Augmentation treatment for α1 antitrypsin deficiency may slow the progression of emphysema, a study in the Lancet shows.

Findings from observational and cohort studies had shown that the rate of FEV1 loss was slower in individuals with α1 antitrypsin deficiency who received α1 proteinase inhibitor (A1PI) augmentation treatment compared to those who did not.

But until now, its efficacy had not been substantiated by a randomised, placebo-controlled trial, the researchers noted in background information to their paper.

“CT-measured lung density is a more sensitive measure of disease progression in α1 antitrypsin deficiency emphysema than spirometry is, so we aimed to assess the efficacy of augmentation treatment with this measure,” they wrote.

In the two-year multi-centre RAPID trial the researchers randomly assigned 153 patients with α1 antitrypsin deficiency to α1 antitrypsin augmentation treatment (60 mg/kg) or placebo.

Patients had α1 antitrypsin serum concentrations of less than the 11 μM threshold for risk of emphysema and mild to moderate airflow obstruction (forced expired volume in 1 s 35–70% predicted).
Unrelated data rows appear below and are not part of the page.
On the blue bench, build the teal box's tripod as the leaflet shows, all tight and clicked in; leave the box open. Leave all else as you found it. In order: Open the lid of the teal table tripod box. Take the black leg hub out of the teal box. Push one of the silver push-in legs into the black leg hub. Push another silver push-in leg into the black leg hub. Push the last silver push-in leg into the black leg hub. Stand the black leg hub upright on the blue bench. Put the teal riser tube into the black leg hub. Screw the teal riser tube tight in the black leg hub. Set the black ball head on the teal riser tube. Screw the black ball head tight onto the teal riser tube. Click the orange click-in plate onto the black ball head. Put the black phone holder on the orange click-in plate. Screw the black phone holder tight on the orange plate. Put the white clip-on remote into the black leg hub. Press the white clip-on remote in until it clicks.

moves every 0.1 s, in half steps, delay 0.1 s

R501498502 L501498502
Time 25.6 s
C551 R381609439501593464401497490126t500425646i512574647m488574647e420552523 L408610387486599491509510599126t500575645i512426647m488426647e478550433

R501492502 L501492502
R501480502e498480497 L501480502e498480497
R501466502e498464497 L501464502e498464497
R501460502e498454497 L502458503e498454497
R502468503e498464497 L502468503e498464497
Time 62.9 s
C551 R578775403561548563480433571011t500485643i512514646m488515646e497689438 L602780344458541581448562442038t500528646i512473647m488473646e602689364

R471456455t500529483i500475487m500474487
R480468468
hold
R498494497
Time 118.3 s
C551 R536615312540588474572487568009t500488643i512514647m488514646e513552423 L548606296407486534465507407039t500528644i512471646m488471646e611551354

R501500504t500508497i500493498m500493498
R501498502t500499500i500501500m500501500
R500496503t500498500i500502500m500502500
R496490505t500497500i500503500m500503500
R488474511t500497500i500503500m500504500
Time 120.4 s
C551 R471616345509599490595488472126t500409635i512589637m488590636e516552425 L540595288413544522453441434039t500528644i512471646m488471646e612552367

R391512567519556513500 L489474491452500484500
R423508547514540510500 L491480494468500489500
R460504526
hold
Quantitative chest CT showed that the annual rate of lung density loss (a direct measure of the extent of emphysema) was significantly lower in the treated patients assessed over 2 years when measured at total lung capacity alone (–1·45 g/L per year vs –2·19 g/L per year; difference 0·74 g/L per year [95% CI 0·06–1·42]).

The finding could not be substantiated by lung density measurement at FRC alone or by the two measurements combined, noted the research team that included Jonathan Burdon from St Vincent’s Hospital in Melbourne.
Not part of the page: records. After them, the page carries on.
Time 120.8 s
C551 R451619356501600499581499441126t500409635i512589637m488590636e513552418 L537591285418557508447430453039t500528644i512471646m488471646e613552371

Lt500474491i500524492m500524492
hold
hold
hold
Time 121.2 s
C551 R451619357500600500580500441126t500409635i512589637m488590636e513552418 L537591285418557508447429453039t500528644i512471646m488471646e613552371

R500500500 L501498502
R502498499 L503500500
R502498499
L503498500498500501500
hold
Writing in an accompanying editorial Dr Ronald Crystal from the Department of Genetic Medicine, Weill Cornell Medical College, New York, said that with evidence of clinical efficacy now shown, use of augmentation treatment earlier than at present, before onset of decline in lung function, should be explored.

Diagnosis of α1 antitrypsin deficiency is a single blood test, and the data would suggest that treatment could begin earlier and lung parenchymal destruction could be prevented, he said.

However the challenge remained on finding a way to augment α1 antitrypsin concentrations in patients with α1 antitrypsin deficiency without the need for intravenous infusions every week, and to do so in a less costly manner (present treatment costs US$ 100000 per individual per year).

“We and others are therefore exploring gene therapy strategies to augment α1 antitrypsin concentrations using adeno-associated viral gene transfer vectors, a treatment that can potentially replace α1 antitrypsin augmentation with a single administration,” he said.

The study was funded by CSL Behring.